Poussées par « un vent sorcier », quatre femmes en détresse et en rupture cherchent refuge auprès de L. qui habite une grande maison isolée dans les arbres : La folie Elisa, anagramme d’asile, havre de paix, et folie du latin folia, feuille. Un nom que n’a pas choisi sa propriétaire. Venues de quatre pays différents, on ne saura pas comment elles sont arrivées en même temps devant le portail. Deux d’entre elles seulement sont connues de leur hôtesse. Chacune occupe une chambre minutieusement décrite, lieu des confidences.
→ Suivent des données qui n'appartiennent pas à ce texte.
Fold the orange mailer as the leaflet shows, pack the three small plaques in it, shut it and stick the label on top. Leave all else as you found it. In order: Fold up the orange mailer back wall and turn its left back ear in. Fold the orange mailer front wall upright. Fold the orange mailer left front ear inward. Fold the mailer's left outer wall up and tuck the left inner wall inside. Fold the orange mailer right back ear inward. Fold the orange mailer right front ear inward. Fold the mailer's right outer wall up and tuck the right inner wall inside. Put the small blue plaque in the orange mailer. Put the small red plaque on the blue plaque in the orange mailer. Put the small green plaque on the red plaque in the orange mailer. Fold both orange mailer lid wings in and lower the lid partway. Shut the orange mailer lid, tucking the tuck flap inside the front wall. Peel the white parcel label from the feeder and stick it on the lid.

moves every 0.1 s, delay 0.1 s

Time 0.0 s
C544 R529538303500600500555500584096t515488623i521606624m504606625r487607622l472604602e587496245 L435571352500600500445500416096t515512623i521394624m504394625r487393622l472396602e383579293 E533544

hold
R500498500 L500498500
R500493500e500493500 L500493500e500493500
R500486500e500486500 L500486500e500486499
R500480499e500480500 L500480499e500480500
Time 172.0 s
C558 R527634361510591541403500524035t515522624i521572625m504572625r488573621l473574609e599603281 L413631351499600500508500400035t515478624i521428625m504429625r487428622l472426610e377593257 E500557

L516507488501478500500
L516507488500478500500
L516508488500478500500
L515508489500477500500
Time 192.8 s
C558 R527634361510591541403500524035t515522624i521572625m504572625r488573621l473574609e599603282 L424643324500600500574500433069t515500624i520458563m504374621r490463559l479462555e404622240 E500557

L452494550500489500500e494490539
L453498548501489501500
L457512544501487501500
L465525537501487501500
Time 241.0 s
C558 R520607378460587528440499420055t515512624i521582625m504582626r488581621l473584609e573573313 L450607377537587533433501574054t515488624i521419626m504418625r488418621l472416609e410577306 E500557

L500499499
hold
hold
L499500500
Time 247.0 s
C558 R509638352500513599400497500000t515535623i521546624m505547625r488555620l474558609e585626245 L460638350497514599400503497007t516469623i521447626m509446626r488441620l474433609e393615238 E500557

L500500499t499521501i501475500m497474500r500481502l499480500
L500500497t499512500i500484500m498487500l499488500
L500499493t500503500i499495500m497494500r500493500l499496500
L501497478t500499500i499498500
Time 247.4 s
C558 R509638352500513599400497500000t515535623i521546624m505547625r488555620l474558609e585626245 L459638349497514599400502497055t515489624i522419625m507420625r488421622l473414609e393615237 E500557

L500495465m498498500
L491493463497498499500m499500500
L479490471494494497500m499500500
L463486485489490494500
Chacune à son tour évoquera sa vie, ses amours, les doutes qui l’ont fait basculer. Le récit de Gwenaëlle Aubry progresse en longs paragraphes, souvent séparés de virgules, qui occupent la page comme des poèmes en prose, donnant un souffle et un rythme particulier au texte, dont les lecteurs deviennent dépositaires.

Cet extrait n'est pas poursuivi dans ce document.